海の向こうの郵政捜査

 

 前項がショーン・マグレディ著『郵政捜査官』からの受け売りねただったので、ついでに合衆国郵政捜査官そのものについても少し。

 アメリカ合衆国の郵政捜査部門は、Postal Inspection Service(USPIS)といいます。郵政監察部とでも郵政捜査部とでも、訳すのでしょうか。同部のWeb Pageによると、合衆国の連邦法執行機関としては最も古い部類に入る機関なのだそうです(*)。

 アメリカがまだ独立する前の1737年、フィラデルフィアの郵政局長(Postmaster)をしていたベンジャミン・フランクリンに、「郵便局を監督し、各郵政局長から会計報告を徴する」(regulating the several post offices and bringing the postmasters to account)任務が与えられました(*)。その当時、後の「建国十三州」となる北米東海岸地方はまだイギリスの植民地。本国政府が任命したアメリカ郵政総監代理(deputy postmaster general of America)の下、各主要都市にPostmasterが点在するという組織形態になっていたようです。この時点で、アメリカ郵政総監代理はバージニア植民地の副総督(lieutenant governor)だったアレキサンダー・スポッツウッド。フランクリンは前述の通りフィラデルフィアの郵政局長で、この他バージニアのウィリアムスバーグにも郵政局長がいました(*)。

 郵便局のレギュレートを行っていたフランクリンは1753年にアメリカ郵政総監代理へと指名(*)、さらに1772年には、補佐役として監視官(surveyor)の職を設けます。理由は、「もはや一人で郵便局を監督・検査することができなくなったから」(because he could no longer single-handedly regulate and audit post offices)でした。

 18世紀後半の独立戦争を経てアメリカ独自の郵便制度が出来上がった後も、監視官の制度は拡大を続けます。1801年には名称が監視官から特別調査官(Special Agent)へと変わりました。1850年には、郵政総監(Postmaster General)が特別調査官の業務のアウトラインを定めており、この中には「郵便物盗犯の逮捕および有罪立証支援」(Arresting and helping convict mail thieves)も含まれていました。

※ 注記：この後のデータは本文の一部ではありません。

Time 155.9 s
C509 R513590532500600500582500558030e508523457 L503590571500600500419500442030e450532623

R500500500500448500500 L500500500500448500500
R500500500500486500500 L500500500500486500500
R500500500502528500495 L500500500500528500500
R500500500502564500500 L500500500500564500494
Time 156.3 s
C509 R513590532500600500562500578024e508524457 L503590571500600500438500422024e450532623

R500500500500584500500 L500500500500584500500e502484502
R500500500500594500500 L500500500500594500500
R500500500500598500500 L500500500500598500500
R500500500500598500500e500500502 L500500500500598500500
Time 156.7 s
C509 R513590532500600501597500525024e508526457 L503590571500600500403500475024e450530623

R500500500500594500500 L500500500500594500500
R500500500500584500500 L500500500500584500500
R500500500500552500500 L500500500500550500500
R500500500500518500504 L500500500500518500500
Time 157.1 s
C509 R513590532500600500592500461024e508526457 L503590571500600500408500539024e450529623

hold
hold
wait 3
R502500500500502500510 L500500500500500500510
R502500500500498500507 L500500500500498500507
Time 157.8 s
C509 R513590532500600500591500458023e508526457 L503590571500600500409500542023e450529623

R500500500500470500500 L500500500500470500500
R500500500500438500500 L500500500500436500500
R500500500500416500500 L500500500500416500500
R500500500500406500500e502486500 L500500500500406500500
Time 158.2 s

 一方、1829年には首席郵政捜査官(Chief Postal Inspector)が置かれ、翌1830年には、当時の郵政省(Post Office Department)に「指令および郵便物略奪事務所」(Office of Instructions and Mail Depredations)なる組織が発足しています。任務は個人や郵便強盗・郵便物紛失事件の捜査、地方検事との連絡、各種の調査活動などなど(*)。その後、1835年に一旦この組織は消滅し、事件捜査などの諸機能は郵政省郵政総監室(Office of the Postmaster General / OPMG)はじめ幾つかの組織に分散されるのですけれども、程なくして「郵便物略奪事務所」(Office of Mail Depredations)という名前で復活します(*)。

 復活した郵便物略奪事務所は、後に「特別調査官および郵便物略奪部」(Division of Special Agents and Mail Depredations)と改名していることから、特別調査官もここに配属されたと見て良いでしょう。これ以降、時代に応じ組織の名前は逐次変わっていきますが、組織そのものがなくなることはありませんでした。ここが、現在のPISの直接の源です。

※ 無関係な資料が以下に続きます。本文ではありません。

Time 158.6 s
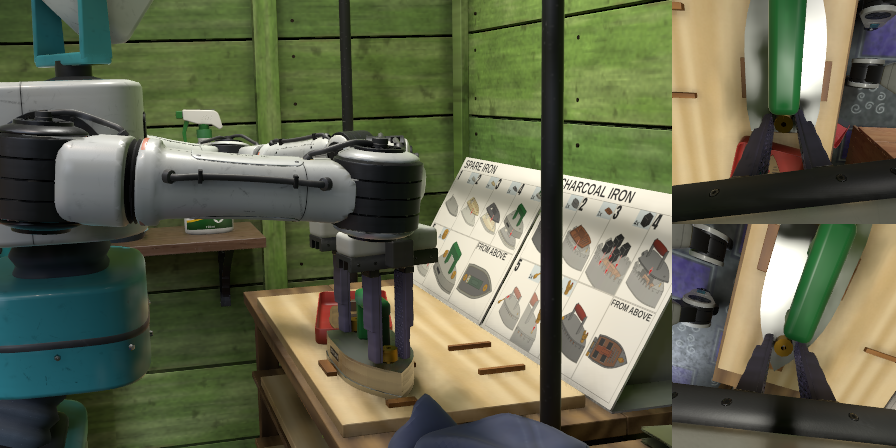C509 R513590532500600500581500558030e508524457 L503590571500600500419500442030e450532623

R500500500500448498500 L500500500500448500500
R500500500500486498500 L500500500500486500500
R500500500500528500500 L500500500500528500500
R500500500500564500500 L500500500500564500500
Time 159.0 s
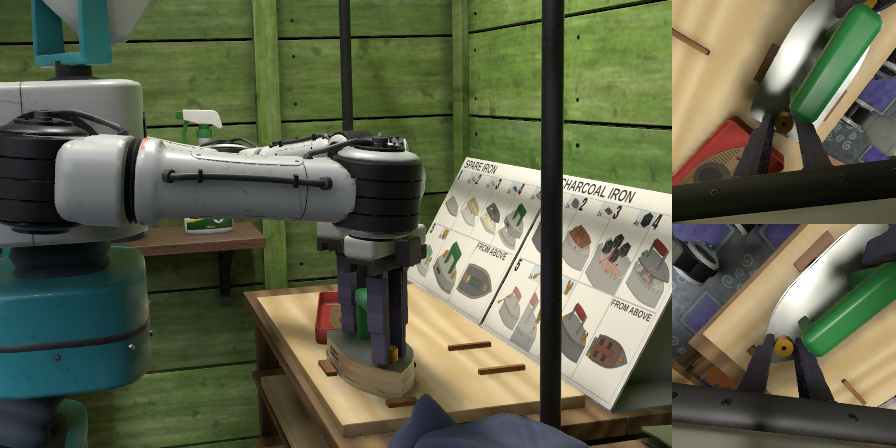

 1853年には特別調査官の人数が18人にまで増え、この時から、各特別調査官は郵政業務・施設を監督するに当たりそれぞれ国内の特定地域を分掌するようになります。間に独立戦争を挟んで1872年、合衆国憲法に郵便詐欺に関する条文が追加されたことで、この手の事件を特別調査官が手掛けることができるようにもなりました(*)。さらに1880年、フランクリン以来の伝統を持つ特別調査官は「郵政捜査官」(Post Office Inspector)と名前を変えました。1939年には、組織がDivisionからBureauに格上げされています(Division of Post Office Inspectors → Bureau of the Chief Inspector)(*)。

 PISが発足するのは20世紀後半、1971年のことです。前年の1970年郵政再構築法により郵政事業体全体が再編成され、その一環としての措置だったようです。同法では、郵政省を廃止し郵政公社を設立、これに伴い、当時省内で警察活動を仕切っていた首席郵政捜査官局(Bureau of the Chief Postal Inspector)もU.S.PISへと衣替えしました。さらに、従来は私服部門だけだった同部局に、捜査活動を支援する制服部門(uniformed security force)が新しく設立されています。

 現在の郵政捜査部の構成は以下の通りとなっています(*)。すなわち、首席郵政捜査官が、郵政総監から捜査部の長官として任命されています。その下に、本部活動(Headquarters Operations)を監督する首席捜査官代理(Deputy Chief Inspector / DCI)が1人、地方での活動(Field Operations)を監督するDCIが3人います。本部担当DCIの下には上席捜査官(INspector in Charge / INC)が3人、首席捜査官補(Assistant Chief Inspector / ACI)が2人。INCはそれぞれ特別捜査(Special Investigations)・連絡(Liaison)・戦略計画及びビジネスモデリング(Strategic Planning and Business Modeling)を担当し、ACIは捜査・保安活動(Investigations and Security Operation)と捜査・保安支援(Investigations and Security Support)を分担、でもってACIの下に本部内各部局がずらっと並んでいます。各部局の長は大抵INCですが、中にはそうではなさそうな人もちらほら。また地方担当のDCIは各自東部・南部・西部を受け持っており、この3人の下に地方局(Division)を統括するINCが6人ずつの計18人。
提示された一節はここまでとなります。